Estos desprecios vejatorios iban calando hondo, echando raíces en mi personalidad, moldeándome como a una escultura de arcilla fracturada por el excesivo calor de un horno defectuoso. Tan solo me sentía protegida mientras cuidaba de mis hermanos. Sufría por ellos, estaba siempre atenta y pendiente de ellos como si fueran mis propios hijos. Mis padres se olvidaron en parte de mi infancia. No los culpo por ello porque sé que sus errores fueron producto de su excesiva juventud e inconsciencia, aunque reconozco que no puedo olvidar esos recuerdos que pesan sobre mi cabeza, en los que me reclamaban incluso el día de Reyes, al descubrir de madrugada que no estaba dormida, y aprovechaban para que les ayudara a colocar cuidadosamente los juguetes de todos mis hermanos, que dormían.
Me empeño en ignorar toda reminiscencia de mi doloroso pasado. Cuando algún demonio llama a mi memoria para recordármelo pruebo a cerrar los ojos, respirar hondo durante un momento y evocar el olor salino del mar o de la frescura de la yerba recién cortada para alejar a los fantasmas. Esos espectros no se marchan y esperan pacientes cualquier tropiezo para volver a intentar adentrarse en mi mente, desenmascarando todos esos recuerdos desagradables que me vuelven a dejar al descubierto, desnuda y sin protección ante un mundo que me mira, me observa y me da miedo. Salgo corriendo con la esperanza de escapar de ellos y vuelvo a concentrarme en un campo llano y verde plagado de amapolas rojas, con un precioso sol de fondo, pero que se nubla de repente, dejando hueco a ese espíritu que me muestra la imagen de cómo una noche de Reyes, con siete u ocho años escasos, me afanaba por apilar ordenadamente los juguetes de cada uno de mis hermanos en bloque. Disfrutaba y me hacía feliz cooperar en dicha tarea junto con mis padres. Cuando terminaba los contemplaba como a una obra de arte.

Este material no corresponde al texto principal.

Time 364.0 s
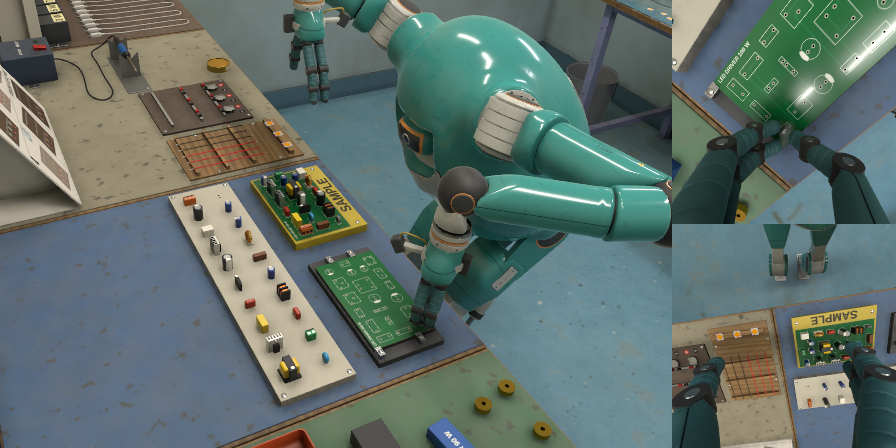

En una de esas noches de Reyes, fantástica y maravillosa para otros niños, para mi padre no fue suficiente el negarme la magia y el misterio de la infancia, sino que además se atrevió a comentarle a mi madre: «Mírala, embobada mirando los juguetes de sus hermanos. Los está contando, a ver quién tiene más». Aquella crítica me quebró el alma literalmente. Fueron puñaladas intencionadas y envenenadas que me esforcé en perdonar, pero que nunca podré olvidar. Me pasé el resto de la noche llorando, acurrucada en mi cama, y lo guardo en lo más profundo de mi corazón como uno más de la pila de golpes no físicos recibidos por parte de mi padre. Todos regalados, todos llorados, todos perdonados, pero no olvidados ni contados hasta ahora.
Así transcurrió mi niñez, atendiendo a mis hermanos y ayudando a mi madre en las tareas de casa mientras se iba edificando alrededor de mi cuerpo una coraza bien cimentada, indestructible e impenetrable al dolor y al sufrimiento.